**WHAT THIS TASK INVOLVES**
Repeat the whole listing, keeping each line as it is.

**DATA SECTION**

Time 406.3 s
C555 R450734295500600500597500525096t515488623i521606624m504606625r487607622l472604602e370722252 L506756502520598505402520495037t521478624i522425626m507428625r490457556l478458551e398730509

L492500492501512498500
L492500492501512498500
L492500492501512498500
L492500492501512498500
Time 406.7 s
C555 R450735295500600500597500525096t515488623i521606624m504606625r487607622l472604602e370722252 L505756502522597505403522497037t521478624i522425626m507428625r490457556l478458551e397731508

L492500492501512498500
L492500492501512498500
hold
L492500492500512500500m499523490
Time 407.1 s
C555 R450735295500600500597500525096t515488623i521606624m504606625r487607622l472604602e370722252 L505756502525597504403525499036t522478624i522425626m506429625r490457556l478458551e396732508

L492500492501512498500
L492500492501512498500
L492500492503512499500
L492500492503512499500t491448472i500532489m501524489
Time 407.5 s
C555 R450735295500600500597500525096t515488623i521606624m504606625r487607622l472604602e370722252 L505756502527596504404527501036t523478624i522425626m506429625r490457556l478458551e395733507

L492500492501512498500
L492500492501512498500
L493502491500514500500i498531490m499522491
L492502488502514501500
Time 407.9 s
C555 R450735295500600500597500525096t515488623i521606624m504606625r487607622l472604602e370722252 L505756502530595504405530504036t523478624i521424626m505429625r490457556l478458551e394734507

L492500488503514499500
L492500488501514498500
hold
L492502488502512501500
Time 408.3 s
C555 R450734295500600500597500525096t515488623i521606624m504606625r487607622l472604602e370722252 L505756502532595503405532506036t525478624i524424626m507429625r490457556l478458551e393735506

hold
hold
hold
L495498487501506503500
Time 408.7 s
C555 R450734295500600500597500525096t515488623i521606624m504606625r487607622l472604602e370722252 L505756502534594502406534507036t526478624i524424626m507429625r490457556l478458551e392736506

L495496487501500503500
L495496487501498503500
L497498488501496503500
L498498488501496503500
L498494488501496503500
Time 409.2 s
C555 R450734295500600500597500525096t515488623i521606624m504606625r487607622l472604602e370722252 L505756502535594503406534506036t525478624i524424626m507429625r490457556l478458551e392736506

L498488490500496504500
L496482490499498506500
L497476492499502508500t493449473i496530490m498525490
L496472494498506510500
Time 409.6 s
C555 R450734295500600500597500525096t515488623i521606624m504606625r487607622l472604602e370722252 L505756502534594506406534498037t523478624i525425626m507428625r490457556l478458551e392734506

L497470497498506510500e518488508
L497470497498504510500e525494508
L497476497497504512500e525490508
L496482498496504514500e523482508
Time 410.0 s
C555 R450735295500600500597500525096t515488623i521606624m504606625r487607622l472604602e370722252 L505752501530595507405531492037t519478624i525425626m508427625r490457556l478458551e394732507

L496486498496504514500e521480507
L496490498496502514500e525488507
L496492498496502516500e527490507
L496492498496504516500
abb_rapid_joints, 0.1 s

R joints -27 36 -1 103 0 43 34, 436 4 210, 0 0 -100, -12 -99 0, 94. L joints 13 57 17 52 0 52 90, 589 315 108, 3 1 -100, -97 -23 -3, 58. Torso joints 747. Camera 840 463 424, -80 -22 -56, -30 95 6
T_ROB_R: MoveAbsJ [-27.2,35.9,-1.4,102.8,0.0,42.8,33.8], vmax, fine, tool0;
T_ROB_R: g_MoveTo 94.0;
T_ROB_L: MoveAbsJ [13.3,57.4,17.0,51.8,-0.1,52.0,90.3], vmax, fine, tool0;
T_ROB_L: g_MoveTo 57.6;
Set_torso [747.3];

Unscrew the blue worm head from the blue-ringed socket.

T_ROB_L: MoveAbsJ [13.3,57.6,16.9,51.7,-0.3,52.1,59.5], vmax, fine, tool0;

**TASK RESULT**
Time 406.3 s
C555 R450734295500600500597500525096t515488623i521606624m504606625r487607622l472604602e370722252 L506756502520598505402520495037t521478624i522425626m507428625r490457556l478458551e398730509

L492500492501512498500
L492500492501512498500
L492500492501512498500
L492500492501512498500
Time 406.7 s
C555 R450735295500600500597500525096t515488623i521606624m504606625r487607622l472604602e370722252 L505756502522597505403522497037t521478624i522425626m507428625r490457556l478458551e397731508

L492500492501512498500
L492500492501512498500
hold
L492500492500512500500m499523490
Time 407.1 s
C555 R450735295500600500597500525096t515488623i521606624m504606625r487607622l472604602e370722252 L505756502525597504403525499036t522478624i522425626m506429625r490457556l478458551e396732508

L492500492501512498500
L492500492501512498500
L492500492503512499500
L492500492503512499500t491448472i500532489m501524489
Time 407.5 s
C555 R450735295500600500597500525096t515488623i521606624m504606625r487607622l472604602e370722252 L505756502527596504404527501036t523478624i522425626m506429625r490457556l478458551e395733507

L492500492501512498500
L492500492501512498500
L493502491500514500500i498531490m499522491
L492502488502514501500
Time 407.9 s
C555 R450735295500600500597500525096t515488623i521606624m504606625r487607622l472604602e370722252 L505756502530595504405530504036t523478624i521424626m505429625r490457556l478458551e394734507

L492500488503514499500
L492500488501514498500
hold
L492502488502512501500
Time 408.3 s
C555 R450734295500600500597500525096t515488623i521606624m504606625r487607622l472604602e370722252 L505756502532595503405532506036t525478624i524424626m507429625r490457556l478458551e393735506

hold
hold
hold
L495498487501506503500
Time 408.7 s
C555 R450734295500600500597500525096t515488623i521606624m504606625r487607622l472604602e370722252 L505756502534594502406534507036t526478624i524424626m507429625r490457556l478458551e392736506

L495496487501500503500
L495496487501498503500
L497498488501496503500
L498498488501496503500
L498494488501496503500
Time 409.2 s
C555 R450734295500600500597500525096t515488623i521606624m504606625r487607622l472604602e370722252 L505756502535594503406534506036t525478624i524424626m507429625r490457556l478458551e392736506

L498488490500496504500
L496482490499498506500
L497476492499502508500t493449473i496530490m498525490
L496472494498506510500
Time 409.6 s
C555 R450734295500600500597500525096t515488623i521606624m504606625r487607622l472604602e370722252 L505756502534594506406534498037t523478624i525425626m507428625r490457556l478458551e392734506

L497470497498506510500e518488508
L497470497498504510500e525494508
L497476497497504512500e525490508
L496482498496504514500e523482508
Time 410.0 s
C555 R450735295500600500597500525096t515488623i521606624m504606625r487607622l472604602e370722252 L505752501530595507405531492037t519478624i525425626m508427625r490457556l478458551e394732507

L496486498496504514500e521480507
L496490498496502514500e525488507
L496492498496502516500e527490507
L496492498496504516500
abb_rapid_joints, 0.1 s

R joints -27 36 -1 103 0 43 34, 436 4 210, 0 0 -100, -12 -99 0, 94. L joints 13 57 17 52 0 52 90, 589 315 108, 3 1 -100, -97 -23 -3, 58. Torso joints 747. Camera 840 463 424, -80 -22 -56, -30 95 6
T_ROB_R: MoveAbsJ [-27.2,35.9,-1.4,102.8,0.0,42.8,33.8], vmax, fine, tool0;
T_ROB_R: g_MoveTo 94.0;
T_ROB_L: MoveAbsJ [13.3,57.4,17.0,51.8,-0.1,52.0,90.3], vmax, fine, tool0;
T_ROB_L: g_MoveTo 57.6;
Set_torso [747.3];

Unscrew the blue worm head from the blue-ringed socket.

T_ROB_L: MoveAbsJ [13.3,57.6,16.9,51.7,-0.3,52.1,59.5], vmax, fine, tool0;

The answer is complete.